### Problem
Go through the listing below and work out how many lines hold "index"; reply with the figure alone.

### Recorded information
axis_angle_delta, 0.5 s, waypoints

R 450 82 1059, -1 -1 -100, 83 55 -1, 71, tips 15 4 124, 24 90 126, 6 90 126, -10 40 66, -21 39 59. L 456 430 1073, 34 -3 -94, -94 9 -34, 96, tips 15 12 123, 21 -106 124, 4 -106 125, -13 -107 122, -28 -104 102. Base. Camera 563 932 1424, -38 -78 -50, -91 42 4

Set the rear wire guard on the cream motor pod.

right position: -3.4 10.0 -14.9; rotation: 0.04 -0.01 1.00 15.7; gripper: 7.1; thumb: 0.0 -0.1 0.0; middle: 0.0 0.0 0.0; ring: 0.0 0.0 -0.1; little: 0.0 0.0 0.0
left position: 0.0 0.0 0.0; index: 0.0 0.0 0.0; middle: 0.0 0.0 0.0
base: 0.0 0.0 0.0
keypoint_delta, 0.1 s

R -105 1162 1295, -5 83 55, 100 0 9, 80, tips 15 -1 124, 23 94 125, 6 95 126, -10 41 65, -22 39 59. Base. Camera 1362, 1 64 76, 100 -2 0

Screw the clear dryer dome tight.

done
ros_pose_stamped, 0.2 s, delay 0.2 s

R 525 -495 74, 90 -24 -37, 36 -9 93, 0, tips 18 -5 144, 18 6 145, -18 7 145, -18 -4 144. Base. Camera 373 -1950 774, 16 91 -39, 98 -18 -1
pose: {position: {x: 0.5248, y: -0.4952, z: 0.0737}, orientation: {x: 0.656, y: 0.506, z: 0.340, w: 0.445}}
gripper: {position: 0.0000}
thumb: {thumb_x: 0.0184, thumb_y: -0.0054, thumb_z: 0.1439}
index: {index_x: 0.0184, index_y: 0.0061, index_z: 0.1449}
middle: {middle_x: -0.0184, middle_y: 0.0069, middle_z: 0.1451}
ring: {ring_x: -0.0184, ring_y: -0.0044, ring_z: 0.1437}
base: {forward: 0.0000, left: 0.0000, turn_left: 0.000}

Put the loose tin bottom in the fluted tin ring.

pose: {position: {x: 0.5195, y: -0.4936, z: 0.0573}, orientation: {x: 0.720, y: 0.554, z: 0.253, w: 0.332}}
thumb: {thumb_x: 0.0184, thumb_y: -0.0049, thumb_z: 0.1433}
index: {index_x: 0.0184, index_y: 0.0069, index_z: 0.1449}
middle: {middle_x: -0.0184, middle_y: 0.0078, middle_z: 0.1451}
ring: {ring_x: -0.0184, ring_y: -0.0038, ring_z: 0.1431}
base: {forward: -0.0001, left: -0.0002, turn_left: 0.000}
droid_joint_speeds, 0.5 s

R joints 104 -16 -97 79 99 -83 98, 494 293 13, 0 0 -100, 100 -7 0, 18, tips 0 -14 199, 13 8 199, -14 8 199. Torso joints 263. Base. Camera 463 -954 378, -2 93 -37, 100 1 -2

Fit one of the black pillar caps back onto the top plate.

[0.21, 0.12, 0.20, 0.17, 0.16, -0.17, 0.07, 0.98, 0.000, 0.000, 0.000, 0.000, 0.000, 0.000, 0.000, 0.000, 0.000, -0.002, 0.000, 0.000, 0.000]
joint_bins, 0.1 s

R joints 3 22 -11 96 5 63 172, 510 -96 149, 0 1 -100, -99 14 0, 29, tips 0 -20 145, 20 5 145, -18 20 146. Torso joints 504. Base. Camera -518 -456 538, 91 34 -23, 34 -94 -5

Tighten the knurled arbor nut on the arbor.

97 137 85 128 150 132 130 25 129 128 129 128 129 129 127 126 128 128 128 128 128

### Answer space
3